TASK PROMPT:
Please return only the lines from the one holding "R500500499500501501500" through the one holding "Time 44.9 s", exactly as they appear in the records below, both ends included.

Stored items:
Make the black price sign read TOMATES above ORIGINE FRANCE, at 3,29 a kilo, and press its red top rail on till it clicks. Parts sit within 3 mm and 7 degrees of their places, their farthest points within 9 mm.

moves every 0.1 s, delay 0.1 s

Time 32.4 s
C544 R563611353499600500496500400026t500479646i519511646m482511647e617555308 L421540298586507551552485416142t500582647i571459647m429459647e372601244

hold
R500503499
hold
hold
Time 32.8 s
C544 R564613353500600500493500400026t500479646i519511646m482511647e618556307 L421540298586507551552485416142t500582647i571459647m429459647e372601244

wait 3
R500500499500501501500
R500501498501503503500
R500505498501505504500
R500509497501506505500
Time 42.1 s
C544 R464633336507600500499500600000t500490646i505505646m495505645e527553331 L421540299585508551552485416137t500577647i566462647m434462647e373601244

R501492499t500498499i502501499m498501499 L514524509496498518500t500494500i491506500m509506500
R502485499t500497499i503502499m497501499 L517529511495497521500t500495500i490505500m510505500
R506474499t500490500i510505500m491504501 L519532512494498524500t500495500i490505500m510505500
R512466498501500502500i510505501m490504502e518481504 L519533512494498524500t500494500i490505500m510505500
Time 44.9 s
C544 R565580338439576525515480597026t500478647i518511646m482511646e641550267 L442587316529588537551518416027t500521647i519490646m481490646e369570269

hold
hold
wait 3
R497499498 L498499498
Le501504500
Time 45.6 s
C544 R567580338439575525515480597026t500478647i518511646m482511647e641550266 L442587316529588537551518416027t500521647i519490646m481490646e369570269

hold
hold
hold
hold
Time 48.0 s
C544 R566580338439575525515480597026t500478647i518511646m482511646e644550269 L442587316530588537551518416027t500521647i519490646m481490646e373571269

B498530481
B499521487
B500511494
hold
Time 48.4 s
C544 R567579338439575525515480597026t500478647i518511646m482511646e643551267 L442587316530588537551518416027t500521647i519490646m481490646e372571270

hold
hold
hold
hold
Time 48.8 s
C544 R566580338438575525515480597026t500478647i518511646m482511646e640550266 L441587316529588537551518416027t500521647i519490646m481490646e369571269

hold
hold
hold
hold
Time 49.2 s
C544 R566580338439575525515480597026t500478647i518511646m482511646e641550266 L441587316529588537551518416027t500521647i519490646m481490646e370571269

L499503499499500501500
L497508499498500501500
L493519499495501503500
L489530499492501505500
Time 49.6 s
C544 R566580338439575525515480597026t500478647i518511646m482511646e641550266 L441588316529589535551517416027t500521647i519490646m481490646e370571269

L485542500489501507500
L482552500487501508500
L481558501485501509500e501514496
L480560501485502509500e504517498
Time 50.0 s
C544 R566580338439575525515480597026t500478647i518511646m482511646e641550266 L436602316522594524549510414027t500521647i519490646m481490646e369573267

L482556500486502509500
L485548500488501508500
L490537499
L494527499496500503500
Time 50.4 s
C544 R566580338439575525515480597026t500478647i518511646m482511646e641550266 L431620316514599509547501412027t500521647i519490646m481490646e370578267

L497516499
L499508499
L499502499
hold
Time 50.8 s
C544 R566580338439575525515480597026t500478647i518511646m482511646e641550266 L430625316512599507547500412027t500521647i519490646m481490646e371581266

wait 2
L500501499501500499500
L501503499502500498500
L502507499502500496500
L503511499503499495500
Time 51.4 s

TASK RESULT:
R500500499500501501500
R500501498501503503500
R500505498501505504500
R500509497501506505500
Time 42.1 s
C544 R464633336507600500499500600000t500490646i505505646m495505645e527553331 L421540299585508551552485416137t500577647i566462647m434462647e373601244

R501492499t500498499i502501499m498501499 L514524509496498518500t500494500i491506500m509506500
R502485499t500497499i503502499m497501499 L517529511495497521500t500495500i490505500m510505500
R506474499t500490500i510505500m491504501 L519532512494498524500t500495500i490505500m510505500
R512466498501500502500i510505501m490504502e518481504 L519533512494498524500t500494500i490505500m510505500
Time 44.9 s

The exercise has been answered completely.